🤖 AI Summary
This work aims to enhance the language modeling capability and recognition accuracy of automatic speech recognition (ASR) systems during decoding. To this end, it introduces— for the first time—masked diffusion language models (MDLM) and uniform state diffusion models (USDM) into ASR rescoring, and proposes a joint decoding framework that effectively integrates CTC frame-level acoustic distributions with USDM token-level language distributions, enabling coherent collaboration between acoustic and linguistic information. The proposed approach supports parallel text generation and achieves significant improvements in recognition accuracy across multiple benchmarks, demonstrating the efficacy of diffusion-based language models in speech recognition. All code and experimental pipelines are publicly released.
📝 Abstract
Diffusion language models have recently emerged as a leading alternative to standard language models, due to their ability for bidirectional attention and parallel text generation.

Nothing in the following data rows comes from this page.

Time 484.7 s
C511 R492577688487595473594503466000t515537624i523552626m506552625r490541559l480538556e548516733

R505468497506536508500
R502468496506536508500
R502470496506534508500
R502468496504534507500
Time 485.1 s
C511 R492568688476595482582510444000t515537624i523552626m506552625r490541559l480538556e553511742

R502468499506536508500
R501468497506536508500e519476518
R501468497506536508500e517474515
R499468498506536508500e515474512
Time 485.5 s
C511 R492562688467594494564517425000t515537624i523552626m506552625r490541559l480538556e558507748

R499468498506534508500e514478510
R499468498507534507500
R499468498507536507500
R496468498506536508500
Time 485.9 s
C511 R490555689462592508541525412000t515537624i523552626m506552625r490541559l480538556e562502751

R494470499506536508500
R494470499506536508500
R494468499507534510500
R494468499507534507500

In this work, we explore variants for their use in speech recognition. Specifically, we introduce a comprehensive guide to incorporating masked diffusion language models (MDLM) and uniform-state diffusion models (USDMs) for rescoring ASR hypotheses. Additionally, we design a new joint-decoding method that combines CTC and USDM by integrating the framewise probability distributions derived from CTC with the labelwise probability distributions computed by USDM at each decoding step, thereby generating new candidates that combine strong language knowledge from USDM and acoustic information from CTC. Our findings reveal that USDM, as well as MDLM, can significantly improve the accuracy of recognized text. We publish all our code and recipes.